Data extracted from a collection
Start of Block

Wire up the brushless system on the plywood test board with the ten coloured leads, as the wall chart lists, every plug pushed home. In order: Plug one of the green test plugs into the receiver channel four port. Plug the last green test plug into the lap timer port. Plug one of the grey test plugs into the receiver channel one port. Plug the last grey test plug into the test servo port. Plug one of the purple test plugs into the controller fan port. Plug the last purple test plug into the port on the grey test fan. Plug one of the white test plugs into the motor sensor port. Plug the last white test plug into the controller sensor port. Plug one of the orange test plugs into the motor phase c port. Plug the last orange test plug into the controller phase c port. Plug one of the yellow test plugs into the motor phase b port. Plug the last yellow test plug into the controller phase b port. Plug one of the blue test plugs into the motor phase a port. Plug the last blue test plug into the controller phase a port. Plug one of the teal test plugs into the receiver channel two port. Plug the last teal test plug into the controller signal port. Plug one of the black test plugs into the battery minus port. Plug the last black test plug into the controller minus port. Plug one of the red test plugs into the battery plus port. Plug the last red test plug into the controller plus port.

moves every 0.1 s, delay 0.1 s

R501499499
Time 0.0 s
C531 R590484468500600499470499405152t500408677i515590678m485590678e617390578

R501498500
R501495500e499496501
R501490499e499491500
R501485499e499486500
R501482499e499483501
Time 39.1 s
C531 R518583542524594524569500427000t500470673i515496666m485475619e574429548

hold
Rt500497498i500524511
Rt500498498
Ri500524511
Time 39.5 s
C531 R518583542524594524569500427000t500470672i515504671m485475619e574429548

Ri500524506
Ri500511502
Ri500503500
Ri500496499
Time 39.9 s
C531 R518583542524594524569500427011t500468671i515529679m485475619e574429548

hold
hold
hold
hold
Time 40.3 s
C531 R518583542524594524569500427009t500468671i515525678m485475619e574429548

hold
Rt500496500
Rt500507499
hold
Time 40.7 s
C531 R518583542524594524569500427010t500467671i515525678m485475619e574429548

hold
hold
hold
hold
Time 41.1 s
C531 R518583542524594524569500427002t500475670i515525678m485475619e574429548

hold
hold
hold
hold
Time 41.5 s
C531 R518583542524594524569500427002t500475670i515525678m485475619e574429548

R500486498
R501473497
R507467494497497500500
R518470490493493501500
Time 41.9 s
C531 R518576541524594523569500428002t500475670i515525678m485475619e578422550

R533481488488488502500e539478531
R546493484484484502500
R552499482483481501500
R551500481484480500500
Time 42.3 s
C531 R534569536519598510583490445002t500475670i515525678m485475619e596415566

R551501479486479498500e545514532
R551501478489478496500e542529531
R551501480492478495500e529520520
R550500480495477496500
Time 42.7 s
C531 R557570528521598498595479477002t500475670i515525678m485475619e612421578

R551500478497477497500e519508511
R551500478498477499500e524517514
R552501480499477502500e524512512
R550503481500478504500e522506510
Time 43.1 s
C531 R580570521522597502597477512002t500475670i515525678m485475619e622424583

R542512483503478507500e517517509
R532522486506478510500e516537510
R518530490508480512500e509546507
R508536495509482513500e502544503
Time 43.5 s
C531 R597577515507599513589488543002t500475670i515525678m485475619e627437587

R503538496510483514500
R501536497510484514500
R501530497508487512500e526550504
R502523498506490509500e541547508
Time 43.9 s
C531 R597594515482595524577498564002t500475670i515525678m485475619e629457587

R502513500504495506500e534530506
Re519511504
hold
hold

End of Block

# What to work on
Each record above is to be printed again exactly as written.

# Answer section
Wire up the brushless system on the plywood test board with the ten coloured leads, as the wall chart lists, every plug pushed home. In order: Plug one of the green test plugs into the receiver channel four port. Plug the last green test plug into the lap timer port. Plug one of the grey test plugs into the receiver channel one port. Plug the last grey test plug into the test servo port. Plug one of the purple test plugs into the controller fan port. Plug the last purple test plug into the port on the grey test fan. Plug one of the white test plugs into the motor sensor port. Plug the last white test plug into the controller sensor port. Plug one of the orange test plugs into the motor phase c port. Plug the last orange test plug into the controller phase c port. Plug one of the yellow test plugs into the motor phase b port. Plug the last yellow test plug into the controller phase b port. Plug one of the blue test plugs into the motor phase a port. Plug the last blue test plug into the controller phase a port. Plug one of the teal test plugs into the receiver channel two port. Plug the last teal test plug into the controller signal port. Plug one of the black test plugs into the battery minus port. Plug the last black test plug into the controller minus port. Plug one of the red test plugs into the battery plus port. Plug the last red test plug into the controller plus port.

moves every 0.1 s, delay 0.1 s

R501499499
Time 0.0 s
C531 R590484468500600499470499405152t500408677i515590678m485590678e617390578

R501498500
R501495500e499496501
R501490499e499491500
R501485499e499486500
R501482499e499483501
Time 39.1 s
C531 R518583542524594524569500427000t500470673i515496666m485475619e574429548

hold
Rt500497498i500524511
Rt500498498
Ri500524511
Time 39.5 s
C531 R518583542524594524569500427000t500470672i515504671m485475619e574429548

Ri500524506
Ri500511502
Ri500503500
Ri500496499
Time 39.9 s
C531 R518583542524594524569500427011t500468671i515529679m485475619e574429548

hold
hold
hold
hold
Time 40.3 s
C531 R518583542524594524569500427009t500468671i515525678m485475619e574429548

hold
Rt500496500
Rt500507499
hold
Time 40.7 s
C531 R518583542524594524569500427010t500467671i515525678m485475619e574429548

hold
hold
hold
hold
Time 41.1 s
C531 R518583542524594524569500427002t500475670i515525678m485475619e574429548

hold
hold
hold
hold
Time 41.5 s
C531 R518583542524594524569500427002t500475670i515525678m485475619e574429548

R500486498
R501473497
R507467494497497500500
R518470490493493501500
Time 41.9 s
C531 R518576541524594523569500428002t500475670i515525678m485475619e578422550

R533481488488488502500e539478531
R546493484484484502500
R552499482483481501500
R551500481484480500500
Time 42.3 s
C531 R534569536519598510583490445002t500475670i515525678m485475619e596415566

R551501479486479498500e545514532
R551501478489478496500e542529531
R551501480492478495500e529520520
R550500480495477496500
Time 42.7 s
C531 R557570528521598498595479477002t500475670i515525678m485475619e612421578

R551500478497477497500e519508511
R551500478498477499500e524517514
R552501480499477502500e524512512
R550503481500478504500e522506510
Time 43.1 s
C531 R580570521522597502597477512002t500475670i515525678m485475619e622424583

R542512483503478507500e517517509
R532522486506478510500e516537510
R518530490508480512500e509546507
R508536495509482513500e502544503
Time 43.5 s
C531 R597577515507599513589488543002t500475670i515525678m485475619e627437587

R503538496510483514500
R501536497510484514500
R501530497508487512500e526550504
R502523498506490509500e541547508
Time 43.9 s
C531 R597594515482595524577498564002t500475670i515525678m485475619e629457587

R502513500504495506500e534530506
Re519511504
hold
hold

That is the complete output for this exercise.